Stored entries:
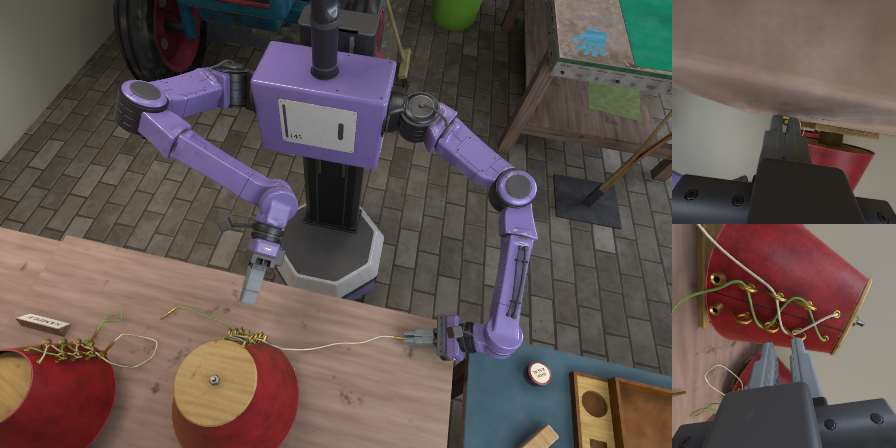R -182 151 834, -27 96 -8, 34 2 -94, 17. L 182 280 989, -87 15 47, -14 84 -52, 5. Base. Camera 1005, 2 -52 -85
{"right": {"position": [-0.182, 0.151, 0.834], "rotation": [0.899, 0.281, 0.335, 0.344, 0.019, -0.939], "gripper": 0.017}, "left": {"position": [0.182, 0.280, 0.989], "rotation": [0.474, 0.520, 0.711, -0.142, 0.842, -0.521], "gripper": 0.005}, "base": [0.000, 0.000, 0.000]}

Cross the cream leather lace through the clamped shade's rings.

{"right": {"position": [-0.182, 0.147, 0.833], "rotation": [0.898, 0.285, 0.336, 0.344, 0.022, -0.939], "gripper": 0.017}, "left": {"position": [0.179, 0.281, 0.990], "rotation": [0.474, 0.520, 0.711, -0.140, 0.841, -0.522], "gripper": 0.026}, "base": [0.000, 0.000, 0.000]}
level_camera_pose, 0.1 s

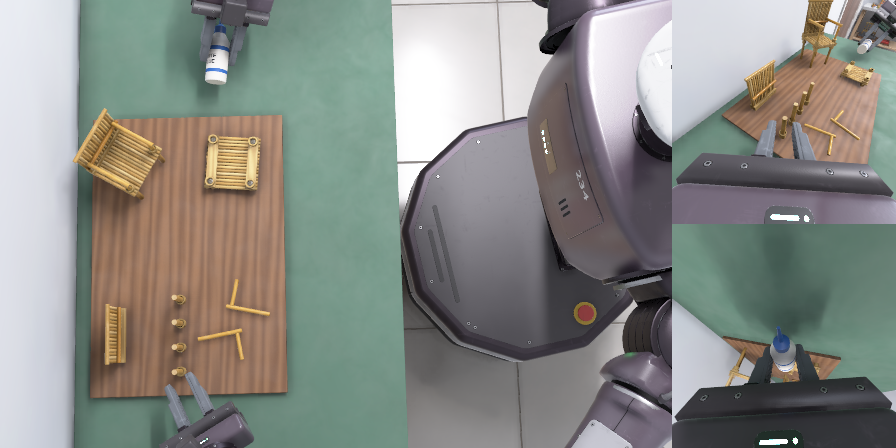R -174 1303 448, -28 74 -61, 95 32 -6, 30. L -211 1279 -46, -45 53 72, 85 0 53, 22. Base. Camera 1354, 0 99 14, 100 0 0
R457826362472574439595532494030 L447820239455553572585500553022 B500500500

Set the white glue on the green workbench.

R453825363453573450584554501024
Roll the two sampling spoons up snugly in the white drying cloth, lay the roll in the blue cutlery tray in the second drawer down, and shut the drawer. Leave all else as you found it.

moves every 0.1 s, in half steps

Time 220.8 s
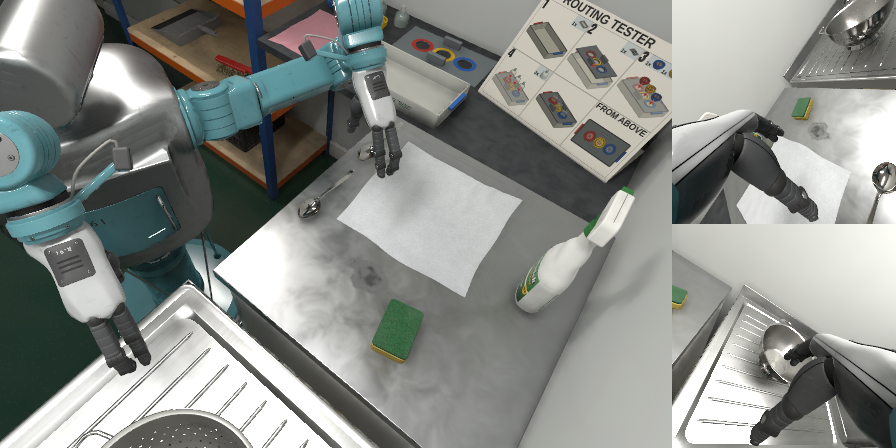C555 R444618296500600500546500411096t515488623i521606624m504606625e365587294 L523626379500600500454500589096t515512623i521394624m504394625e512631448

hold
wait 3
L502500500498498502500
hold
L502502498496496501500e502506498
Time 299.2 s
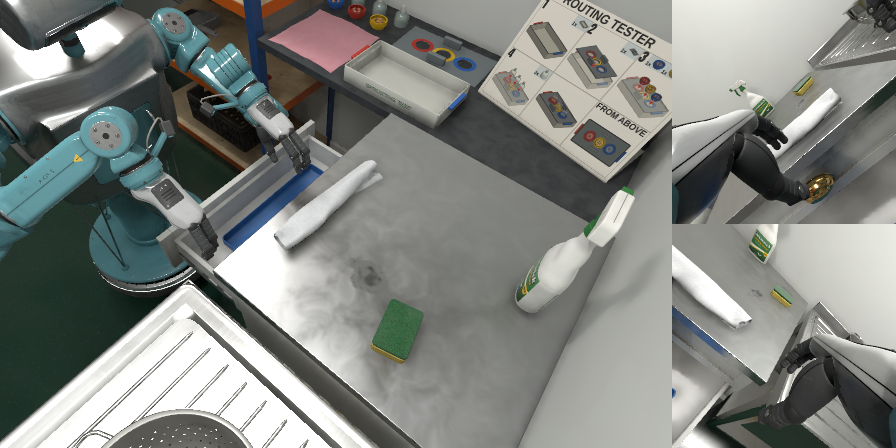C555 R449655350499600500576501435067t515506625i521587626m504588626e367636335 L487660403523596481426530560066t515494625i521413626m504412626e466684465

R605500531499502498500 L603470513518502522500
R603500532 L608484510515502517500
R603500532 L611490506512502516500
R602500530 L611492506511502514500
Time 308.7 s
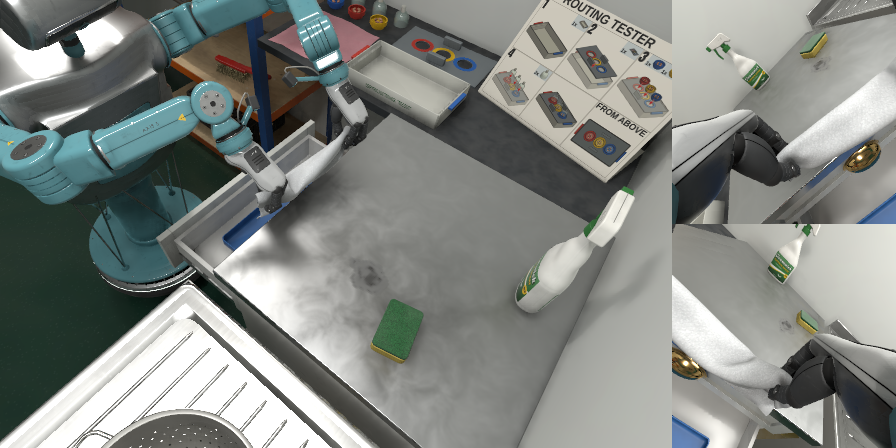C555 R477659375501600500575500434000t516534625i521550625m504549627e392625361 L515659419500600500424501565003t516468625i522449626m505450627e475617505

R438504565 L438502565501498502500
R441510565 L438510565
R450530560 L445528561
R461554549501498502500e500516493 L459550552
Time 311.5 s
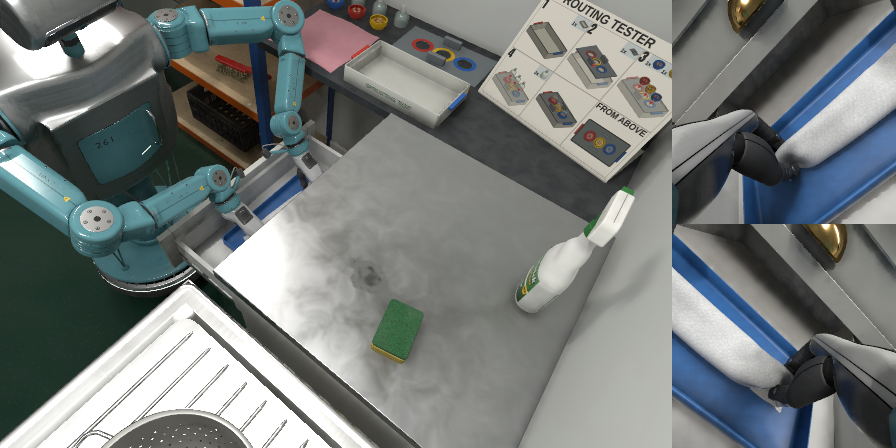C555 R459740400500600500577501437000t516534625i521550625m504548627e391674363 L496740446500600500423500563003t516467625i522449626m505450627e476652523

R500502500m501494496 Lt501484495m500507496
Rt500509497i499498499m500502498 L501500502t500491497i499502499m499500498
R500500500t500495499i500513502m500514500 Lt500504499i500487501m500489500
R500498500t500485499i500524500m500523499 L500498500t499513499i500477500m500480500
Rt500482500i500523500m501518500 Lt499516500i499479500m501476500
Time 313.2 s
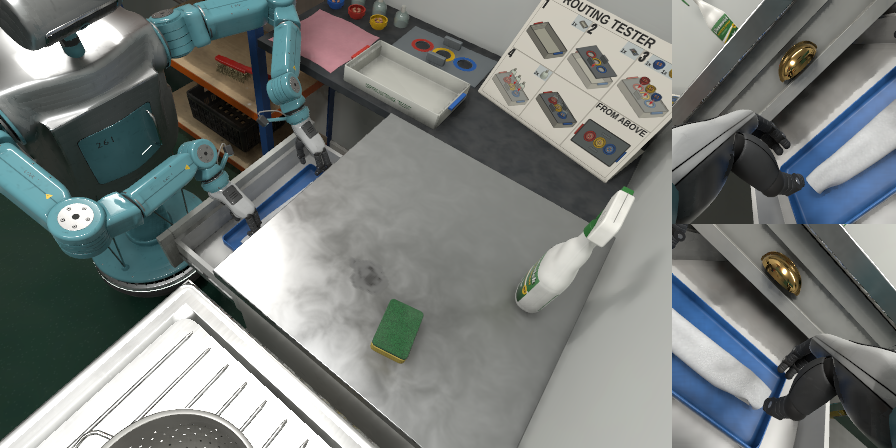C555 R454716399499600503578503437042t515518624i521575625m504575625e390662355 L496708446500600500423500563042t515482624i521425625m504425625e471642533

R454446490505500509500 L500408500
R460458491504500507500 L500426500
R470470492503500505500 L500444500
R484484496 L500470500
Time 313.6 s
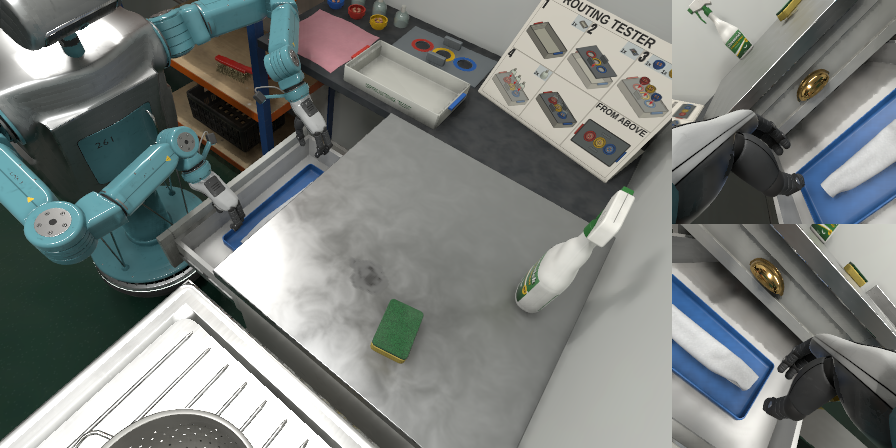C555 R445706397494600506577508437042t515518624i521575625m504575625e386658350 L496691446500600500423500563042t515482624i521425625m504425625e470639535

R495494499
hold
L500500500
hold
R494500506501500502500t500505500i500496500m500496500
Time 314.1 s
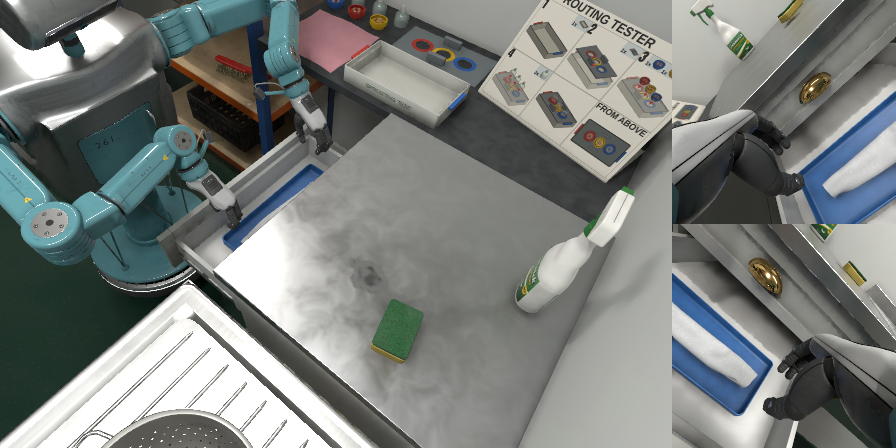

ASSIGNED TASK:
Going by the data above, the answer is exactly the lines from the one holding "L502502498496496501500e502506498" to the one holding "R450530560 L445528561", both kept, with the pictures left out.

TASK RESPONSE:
L502502498496496501500e502506498
Time 299.2 s
C555 R449655350499600500576501435067t515506625i521587626m504588626e367636335 L487660403523596481426530560066t515494625i521413626m504412626e466684465

R605500531499502498500 L603470513518502522500
R603500532 L608484510515502517500
R603500532 L611490506512502516500
R602500530 L611492506511502514500
Time 308.7 s
C555 R477659375501600500575500434000t516534625i521550625m504549627e392625361 L515659419500600500424501565003t516468625i522449626m505450627e475617505

R438504565 L438502565501498502500
R441510565 L438510565
R450530560 L445528561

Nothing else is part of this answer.